The Scarlet Team was not around when the crowd found Governor Sun hiding in a storage closet in a barracks. They dragged him outside and stripped him naked.
By the time Wu and Cole fought their way through the packed humanity, it was too late for Sun. The crowd used their fingernails to rip the flesh from his bones, then they pulled his limbs from their sockets and wrenched them from his body. He screamed some, then succumbed. Even if Wu could have reached Sun’s person, it is doubtful that anyone could have stopped the mob.
The blood riot was captured by the television camera a few hundred feet overhead. Fortunately the human wave that swarmed over the base was fairly well-behaved and Wu’s armed men were able to prevent wholesale looting of the military stores.
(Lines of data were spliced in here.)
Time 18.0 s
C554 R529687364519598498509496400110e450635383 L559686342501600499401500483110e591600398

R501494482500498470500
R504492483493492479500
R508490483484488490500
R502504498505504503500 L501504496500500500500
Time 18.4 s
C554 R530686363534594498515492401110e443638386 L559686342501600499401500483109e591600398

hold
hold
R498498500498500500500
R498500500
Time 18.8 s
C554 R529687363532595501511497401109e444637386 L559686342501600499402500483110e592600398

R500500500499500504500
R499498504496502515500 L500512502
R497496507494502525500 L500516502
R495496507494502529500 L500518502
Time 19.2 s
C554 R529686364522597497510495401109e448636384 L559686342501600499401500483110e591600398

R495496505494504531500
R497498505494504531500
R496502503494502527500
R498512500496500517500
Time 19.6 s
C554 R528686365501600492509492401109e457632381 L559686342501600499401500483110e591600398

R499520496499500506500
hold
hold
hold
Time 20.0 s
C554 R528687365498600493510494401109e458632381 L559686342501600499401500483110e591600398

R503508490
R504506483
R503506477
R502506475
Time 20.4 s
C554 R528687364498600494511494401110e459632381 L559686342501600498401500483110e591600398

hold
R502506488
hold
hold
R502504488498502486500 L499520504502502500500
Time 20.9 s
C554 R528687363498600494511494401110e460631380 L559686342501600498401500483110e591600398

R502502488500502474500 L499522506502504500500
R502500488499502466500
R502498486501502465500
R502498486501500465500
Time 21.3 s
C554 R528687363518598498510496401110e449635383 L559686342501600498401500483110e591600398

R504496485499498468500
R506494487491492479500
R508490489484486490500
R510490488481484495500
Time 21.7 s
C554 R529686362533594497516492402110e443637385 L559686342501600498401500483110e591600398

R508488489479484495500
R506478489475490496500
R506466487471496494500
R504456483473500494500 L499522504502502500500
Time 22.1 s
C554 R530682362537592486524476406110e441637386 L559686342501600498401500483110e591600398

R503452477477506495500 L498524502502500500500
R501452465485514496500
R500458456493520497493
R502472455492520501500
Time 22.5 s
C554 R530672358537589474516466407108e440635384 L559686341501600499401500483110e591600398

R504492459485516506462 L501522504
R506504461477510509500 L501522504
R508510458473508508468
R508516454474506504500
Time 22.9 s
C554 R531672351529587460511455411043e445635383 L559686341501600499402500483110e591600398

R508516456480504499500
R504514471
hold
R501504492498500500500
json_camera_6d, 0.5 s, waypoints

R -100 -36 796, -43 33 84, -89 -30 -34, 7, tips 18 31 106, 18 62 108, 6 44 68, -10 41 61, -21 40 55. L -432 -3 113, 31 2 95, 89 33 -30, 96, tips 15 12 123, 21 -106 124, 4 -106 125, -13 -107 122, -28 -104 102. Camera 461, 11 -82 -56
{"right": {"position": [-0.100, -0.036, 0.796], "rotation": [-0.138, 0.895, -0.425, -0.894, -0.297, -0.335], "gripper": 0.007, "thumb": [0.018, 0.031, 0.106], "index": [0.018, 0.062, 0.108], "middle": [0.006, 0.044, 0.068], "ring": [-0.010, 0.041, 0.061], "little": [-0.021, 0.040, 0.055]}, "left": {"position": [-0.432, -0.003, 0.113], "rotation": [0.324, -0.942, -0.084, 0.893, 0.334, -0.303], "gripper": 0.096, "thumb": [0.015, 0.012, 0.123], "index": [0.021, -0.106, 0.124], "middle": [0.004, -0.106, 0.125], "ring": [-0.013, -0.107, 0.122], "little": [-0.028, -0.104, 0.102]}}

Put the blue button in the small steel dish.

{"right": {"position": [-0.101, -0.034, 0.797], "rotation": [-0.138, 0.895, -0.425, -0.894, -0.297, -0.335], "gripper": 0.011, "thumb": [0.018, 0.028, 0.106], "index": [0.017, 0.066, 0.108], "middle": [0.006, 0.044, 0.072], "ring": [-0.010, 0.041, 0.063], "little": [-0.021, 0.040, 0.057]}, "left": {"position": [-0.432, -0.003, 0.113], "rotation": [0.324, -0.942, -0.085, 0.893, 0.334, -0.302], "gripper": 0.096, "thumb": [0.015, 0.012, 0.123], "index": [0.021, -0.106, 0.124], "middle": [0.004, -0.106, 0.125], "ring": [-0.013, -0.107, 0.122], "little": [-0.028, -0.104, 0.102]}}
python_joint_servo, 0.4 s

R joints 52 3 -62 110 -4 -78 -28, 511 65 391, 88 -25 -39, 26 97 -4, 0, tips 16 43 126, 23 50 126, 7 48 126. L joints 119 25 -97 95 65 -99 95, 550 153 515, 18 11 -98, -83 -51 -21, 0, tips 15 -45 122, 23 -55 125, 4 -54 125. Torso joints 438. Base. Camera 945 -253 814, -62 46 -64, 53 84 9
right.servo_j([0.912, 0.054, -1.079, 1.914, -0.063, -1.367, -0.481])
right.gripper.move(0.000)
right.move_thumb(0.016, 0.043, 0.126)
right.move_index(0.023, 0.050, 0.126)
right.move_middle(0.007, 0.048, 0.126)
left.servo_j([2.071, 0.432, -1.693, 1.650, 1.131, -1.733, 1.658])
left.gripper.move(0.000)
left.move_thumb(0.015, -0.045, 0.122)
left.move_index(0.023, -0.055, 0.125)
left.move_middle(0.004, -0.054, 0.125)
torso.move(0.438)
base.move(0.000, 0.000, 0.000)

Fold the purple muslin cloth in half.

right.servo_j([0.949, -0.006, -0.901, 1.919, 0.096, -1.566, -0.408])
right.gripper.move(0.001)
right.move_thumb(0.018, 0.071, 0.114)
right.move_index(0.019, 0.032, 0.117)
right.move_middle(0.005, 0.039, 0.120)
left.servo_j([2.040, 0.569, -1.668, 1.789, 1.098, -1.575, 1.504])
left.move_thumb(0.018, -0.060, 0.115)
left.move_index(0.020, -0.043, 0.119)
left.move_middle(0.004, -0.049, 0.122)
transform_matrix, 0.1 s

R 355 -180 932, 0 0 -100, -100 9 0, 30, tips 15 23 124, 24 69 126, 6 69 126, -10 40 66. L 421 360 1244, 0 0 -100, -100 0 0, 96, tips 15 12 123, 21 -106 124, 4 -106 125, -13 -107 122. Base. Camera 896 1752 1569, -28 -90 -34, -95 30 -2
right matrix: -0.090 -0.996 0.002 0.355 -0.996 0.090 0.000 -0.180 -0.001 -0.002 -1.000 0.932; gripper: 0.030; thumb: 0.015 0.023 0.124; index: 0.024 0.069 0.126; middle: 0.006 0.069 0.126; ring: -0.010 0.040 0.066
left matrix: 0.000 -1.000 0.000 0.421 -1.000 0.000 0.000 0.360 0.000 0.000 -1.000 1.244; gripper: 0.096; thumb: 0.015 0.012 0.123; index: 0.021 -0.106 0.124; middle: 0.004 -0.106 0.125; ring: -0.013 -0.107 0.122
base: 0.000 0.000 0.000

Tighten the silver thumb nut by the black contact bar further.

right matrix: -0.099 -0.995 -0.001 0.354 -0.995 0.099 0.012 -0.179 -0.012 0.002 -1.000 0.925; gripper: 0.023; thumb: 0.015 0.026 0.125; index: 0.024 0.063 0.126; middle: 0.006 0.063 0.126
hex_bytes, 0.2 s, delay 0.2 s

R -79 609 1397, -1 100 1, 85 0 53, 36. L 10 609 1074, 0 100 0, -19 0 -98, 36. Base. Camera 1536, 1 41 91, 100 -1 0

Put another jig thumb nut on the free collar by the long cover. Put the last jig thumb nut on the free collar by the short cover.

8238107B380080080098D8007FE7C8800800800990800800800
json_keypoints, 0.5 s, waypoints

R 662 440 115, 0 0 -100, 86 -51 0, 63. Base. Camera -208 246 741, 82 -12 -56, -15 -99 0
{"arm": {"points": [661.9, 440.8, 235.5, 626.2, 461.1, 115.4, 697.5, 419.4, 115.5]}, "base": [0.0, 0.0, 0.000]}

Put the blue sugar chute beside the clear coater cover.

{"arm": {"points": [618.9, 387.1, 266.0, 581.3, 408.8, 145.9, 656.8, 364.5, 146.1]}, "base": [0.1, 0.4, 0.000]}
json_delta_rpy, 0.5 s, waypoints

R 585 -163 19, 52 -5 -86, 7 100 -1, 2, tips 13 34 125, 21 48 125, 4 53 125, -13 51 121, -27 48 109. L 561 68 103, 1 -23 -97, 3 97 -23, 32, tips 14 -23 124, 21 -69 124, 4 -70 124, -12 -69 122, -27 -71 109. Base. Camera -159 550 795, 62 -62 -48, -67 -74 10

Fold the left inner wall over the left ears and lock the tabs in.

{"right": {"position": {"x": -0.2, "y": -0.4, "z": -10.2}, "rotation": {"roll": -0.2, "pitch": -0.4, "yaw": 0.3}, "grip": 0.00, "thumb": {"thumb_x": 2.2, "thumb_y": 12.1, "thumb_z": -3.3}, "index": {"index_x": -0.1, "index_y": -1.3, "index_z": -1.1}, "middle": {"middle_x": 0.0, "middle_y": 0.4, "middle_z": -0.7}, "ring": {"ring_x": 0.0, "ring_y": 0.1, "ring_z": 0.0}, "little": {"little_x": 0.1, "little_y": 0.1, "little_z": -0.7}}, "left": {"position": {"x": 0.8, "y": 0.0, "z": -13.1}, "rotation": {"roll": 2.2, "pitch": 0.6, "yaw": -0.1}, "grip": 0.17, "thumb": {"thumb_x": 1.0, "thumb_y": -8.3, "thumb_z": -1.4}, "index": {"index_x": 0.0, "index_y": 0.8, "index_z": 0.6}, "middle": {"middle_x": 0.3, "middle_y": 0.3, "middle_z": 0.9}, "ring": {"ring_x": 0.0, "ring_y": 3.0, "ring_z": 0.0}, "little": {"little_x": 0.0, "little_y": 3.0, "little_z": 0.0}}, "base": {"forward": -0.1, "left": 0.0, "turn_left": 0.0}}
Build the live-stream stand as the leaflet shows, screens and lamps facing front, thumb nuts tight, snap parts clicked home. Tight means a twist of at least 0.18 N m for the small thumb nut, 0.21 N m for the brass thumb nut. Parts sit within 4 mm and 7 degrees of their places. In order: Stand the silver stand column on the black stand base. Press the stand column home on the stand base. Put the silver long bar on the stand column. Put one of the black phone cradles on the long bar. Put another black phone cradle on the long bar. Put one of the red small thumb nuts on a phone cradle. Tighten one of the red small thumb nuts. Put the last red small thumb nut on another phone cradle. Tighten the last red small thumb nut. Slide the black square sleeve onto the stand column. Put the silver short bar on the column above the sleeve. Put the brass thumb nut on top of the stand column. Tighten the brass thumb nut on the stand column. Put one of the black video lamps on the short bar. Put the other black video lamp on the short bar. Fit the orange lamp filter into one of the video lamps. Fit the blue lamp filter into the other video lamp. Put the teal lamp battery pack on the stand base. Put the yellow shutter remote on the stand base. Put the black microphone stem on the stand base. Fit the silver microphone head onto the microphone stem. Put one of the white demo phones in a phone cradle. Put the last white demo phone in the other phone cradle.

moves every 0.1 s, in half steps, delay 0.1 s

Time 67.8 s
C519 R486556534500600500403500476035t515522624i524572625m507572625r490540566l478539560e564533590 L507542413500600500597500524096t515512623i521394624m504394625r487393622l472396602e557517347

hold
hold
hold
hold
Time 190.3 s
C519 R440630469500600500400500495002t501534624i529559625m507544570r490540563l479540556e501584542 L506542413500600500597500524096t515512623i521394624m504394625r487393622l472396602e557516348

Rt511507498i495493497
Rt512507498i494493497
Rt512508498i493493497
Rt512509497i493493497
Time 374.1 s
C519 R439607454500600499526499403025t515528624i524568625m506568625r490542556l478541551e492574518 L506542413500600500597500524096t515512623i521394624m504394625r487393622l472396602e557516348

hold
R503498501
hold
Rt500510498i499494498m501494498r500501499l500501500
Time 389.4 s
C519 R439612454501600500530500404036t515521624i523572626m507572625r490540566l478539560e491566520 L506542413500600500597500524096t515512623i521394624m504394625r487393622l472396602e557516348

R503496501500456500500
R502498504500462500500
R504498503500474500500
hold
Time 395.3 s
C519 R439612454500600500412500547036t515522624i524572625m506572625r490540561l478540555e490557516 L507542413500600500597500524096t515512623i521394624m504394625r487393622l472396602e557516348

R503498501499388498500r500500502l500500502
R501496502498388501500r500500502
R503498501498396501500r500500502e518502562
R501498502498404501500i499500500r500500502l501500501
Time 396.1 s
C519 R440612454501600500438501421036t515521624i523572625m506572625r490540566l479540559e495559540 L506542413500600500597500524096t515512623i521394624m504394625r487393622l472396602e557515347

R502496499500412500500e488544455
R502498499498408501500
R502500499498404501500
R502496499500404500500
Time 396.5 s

By noon the crowd had thinned considerably, and by mid-afternoon Wu’s lieutenants began herding civilians off the base so they could see what was left.
Wu and Cole departed soon after Sun’s death. They had much to accomplish and very little time.
CHAPTER TWENTY
Jake and Callie Grafton went to bed in the consul general’s suite in the U.S. consulate while the rebels were fighting the PLA in Kowloon. After the television chopper brought them back to the consulate from the Barbary Coast, Jake merely nodded at the marines at the gate, who snapped him smart salutes, and walked through. He informed the consulate duty officer that he was expecting a call from Washington, which was an untruth of a low order of magnitude.
The duty officer was juggling telephones as he tried to coordinate the efforts of the staff, which was trying desperately to keep Washington informed of the progress of the battle in Kowloon as they learned of it. The duty officer muttered “Yessir” at Jake, who wandered off with Callie in hand. When the duty officer was out of sight, Jake made a beeline for Cole’s bedroom.
They were under the covers with glasses of champagne on the nightstand ten minutes after they locked the door.
“I have a serious question to ask and I want a serious answer,” Callie said.
Jake sipped champagne and wriggled his toes under the silk sheets. Silk sheets! God, how these billionaires lived! “Sure,” he said, to humor her.
“Okay, here goes: If you were asked, would you accept an appointment as an officer in the Free Chinese Navy?”
“Have you been mulling that for the last two days?”
“I just wondered. What’s your answer?”
“Hell, no. They might not make me an admiral. I’m not going to join anybody’s navy unless they make me an admiral.”
“What if they offer to make you an admiral?”
“I’d have to think about it.”
“Really?”
“No. I’m pulling your leg. Turn out the lights and let’s snuggle.”
“I’m too sore to make love,” she said.
“And I’m too tired. Turn out the lights, lover, and let’s pretend until we collapse.”
She reached and got the lights. “Do you mean it? If Wu Tai Kwong asks, you’ll say no?”
“He won’t ask, but if he does, I’ll say what an honor it is to be asked, blah blah blah, but unfortunately blah blah blah.”
“You’re absolutely sure?”
“You and I are hitting the road the first chance we get. We are going back to the land of Coke and hot dogs as fast as we can get there.”
“Level with me, Jake.”
“You’re really serious, aren’t you?”
“Yes.”
He thought about how he should say it. “If you hadn’t been kidnapped, I wouldn’t have had to kill those guys tonight. I’m not blaming you; I just don’t want to have to fight this fight. This is a Chinese civil war — it’s their problem. I’m willing to fight for my country and my family, and that’s it. Sure, those guys tonight got what they had coming, but I’m not God, don’t want His job. If we go home we’re out of it. Do you understand?”
“Yes.” She did understand, and she felt relieved.
“I was damned worried about you, Callie. Staring at the spectre of life without you was not pleasant. Maybe it’s posttraumatic shock — I don’t want you out of my sight, not for the foreseeable future.”